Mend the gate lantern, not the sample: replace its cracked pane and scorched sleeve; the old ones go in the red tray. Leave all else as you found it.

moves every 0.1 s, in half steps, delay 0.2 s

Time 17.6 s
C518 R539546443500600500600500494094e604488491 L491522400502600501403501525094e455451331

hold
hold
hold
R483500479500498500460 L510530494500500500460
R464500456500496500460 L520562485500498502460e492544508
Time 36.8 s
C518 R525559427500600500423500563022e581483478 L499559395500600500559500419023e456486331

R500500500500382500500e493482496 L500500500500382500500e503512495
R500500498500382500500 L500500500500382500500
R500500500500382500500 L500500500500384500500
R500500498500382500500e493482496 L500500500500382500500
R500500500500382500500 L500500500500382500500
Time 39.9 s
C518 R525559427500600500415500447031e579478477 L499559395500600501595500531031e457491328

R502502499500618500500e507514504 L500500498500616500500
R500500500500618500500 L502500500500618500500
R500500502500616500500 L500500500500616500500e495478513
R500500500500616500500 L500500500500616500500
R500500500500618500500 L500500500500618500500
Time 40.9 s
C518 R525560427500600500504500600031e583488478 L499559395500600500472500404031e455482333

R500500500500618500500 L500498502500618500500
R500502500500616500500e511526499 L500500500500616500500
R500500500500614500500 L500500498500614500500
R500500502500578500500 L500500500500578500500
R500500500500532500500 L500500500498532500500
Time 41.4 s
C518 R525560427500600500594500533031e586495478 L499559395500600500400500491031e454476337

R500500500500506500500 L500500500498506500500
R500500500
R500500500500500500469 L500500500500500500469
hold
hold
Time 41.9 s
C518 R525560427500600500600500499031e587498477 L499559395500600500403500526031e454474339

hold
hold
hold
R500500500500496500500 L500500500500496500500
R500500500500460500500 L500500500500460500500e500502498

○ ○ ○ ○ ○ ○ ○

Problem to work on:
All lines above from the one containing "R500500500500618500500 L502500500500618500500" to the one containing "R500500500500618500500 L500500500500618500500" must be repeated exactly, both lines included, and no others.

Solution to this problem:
R500500500500618500500 L502500500500618500500
R500500502500616500500 L500500500500616500500e495478513
R500500500500616500500 L500500500500616500500
R500500500500618500500 L500500500500618500500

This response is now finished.